Not long ago, computers were huge collections of vacuum tubes, wire, resistors, and capacitors. The first general-purpose electronic digital computer, built for the U.S. Army in 1946 to calculate ballistic tables, weighed more than 30 tons and contained more than 17,000 vacuum tubes. Because of their expense and unwieldy size, early computers— which came to be known as mainframes— served many people. Each person connected to the computer by a terminal had to compete for time. The arrival of the personal computer in the late 1970s eventually rearranged the equation to a 1-to-1 ratio of computers to people. And now the equation is changing again, so the ratio will soon be many computers per person.

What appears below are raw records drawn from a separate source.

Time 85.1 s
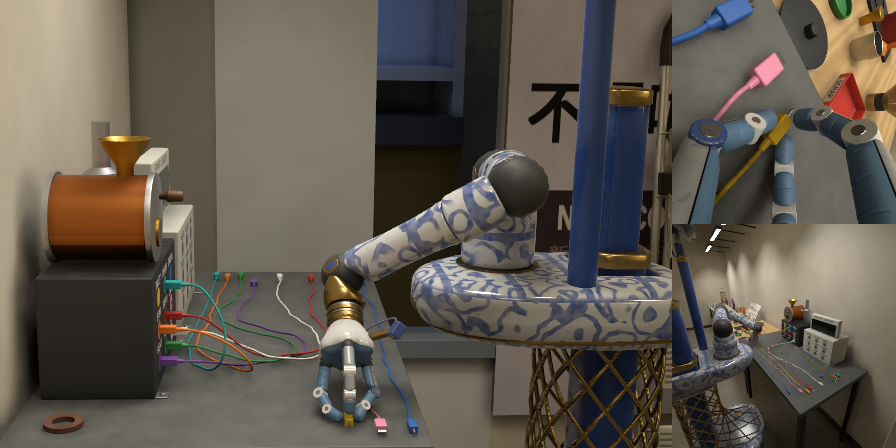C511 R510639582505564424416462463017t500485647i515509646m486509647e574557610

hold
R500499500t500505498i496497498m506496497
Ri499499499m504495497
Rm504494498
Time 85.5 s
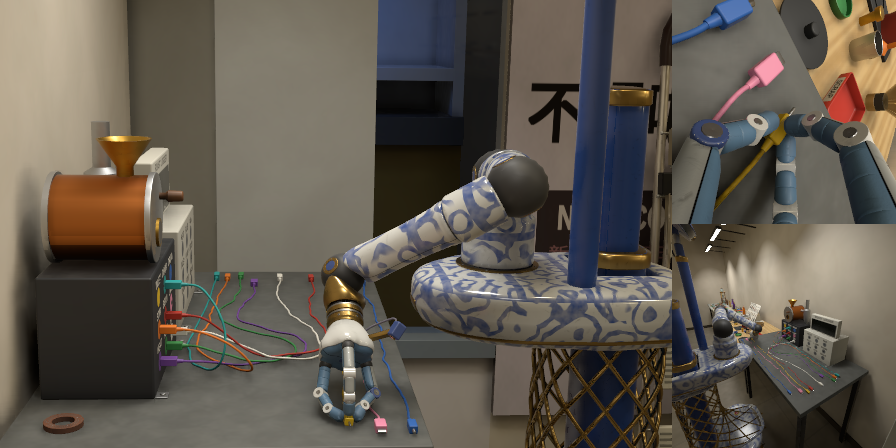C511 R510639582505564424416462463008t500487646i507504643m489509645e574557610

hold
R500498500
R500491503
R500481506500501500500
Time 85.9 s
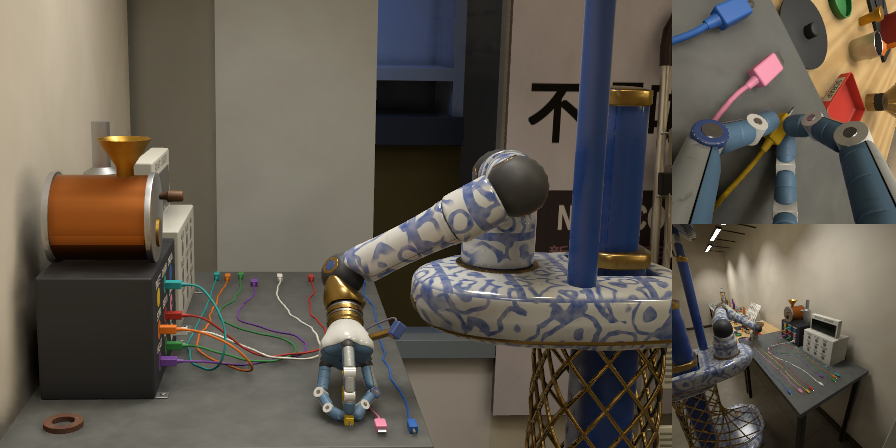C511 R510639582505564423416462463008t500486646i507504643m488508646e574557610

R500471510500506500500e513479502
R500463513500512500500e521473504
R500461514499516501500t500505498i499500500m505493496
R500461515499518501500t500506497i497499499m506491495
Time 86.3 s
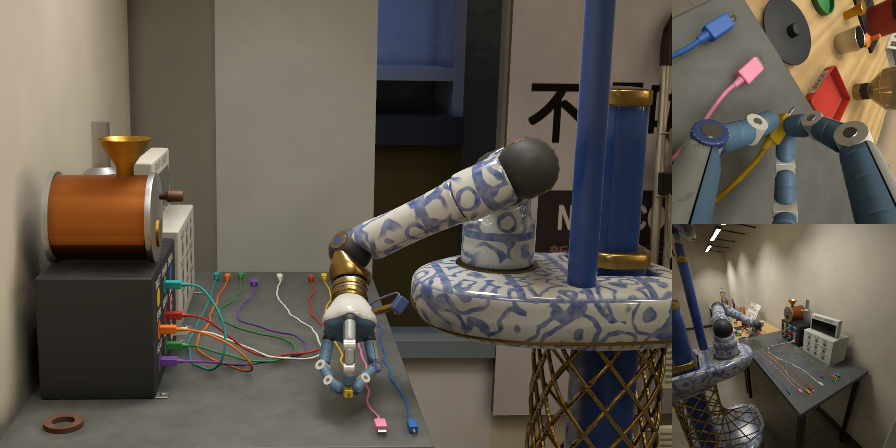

Small but powerful computers linked to the Internet will soon supersede such personal digital assistants as PalmPilots and cellular phones that link wirelessly to the Web. Mike Greenwood, program director of Planet Blue, IBM's ubiquitous-computing lab, is scrambling to create the software that will enable the new generation of computers to connect with one another. He expects that in 10 to 20 years "more than 1 million businesses and 1 billion people will be connected by 1 trillion handheld and embedded devices."
As the devices shrink, the problem of how to enter data increases. A keyboard, even a wireless one that fits in your pocket, would be so small "you'd have to type on it with toothpicks," says Zue.
There is really no alternative but speech. "There's a whole variety of trends that are making it desirable," says David Nahamoo, a manager of voice technology research at IBM. "A talking computer sounds cute, but this is not a novelty or a gimmick. It's essential."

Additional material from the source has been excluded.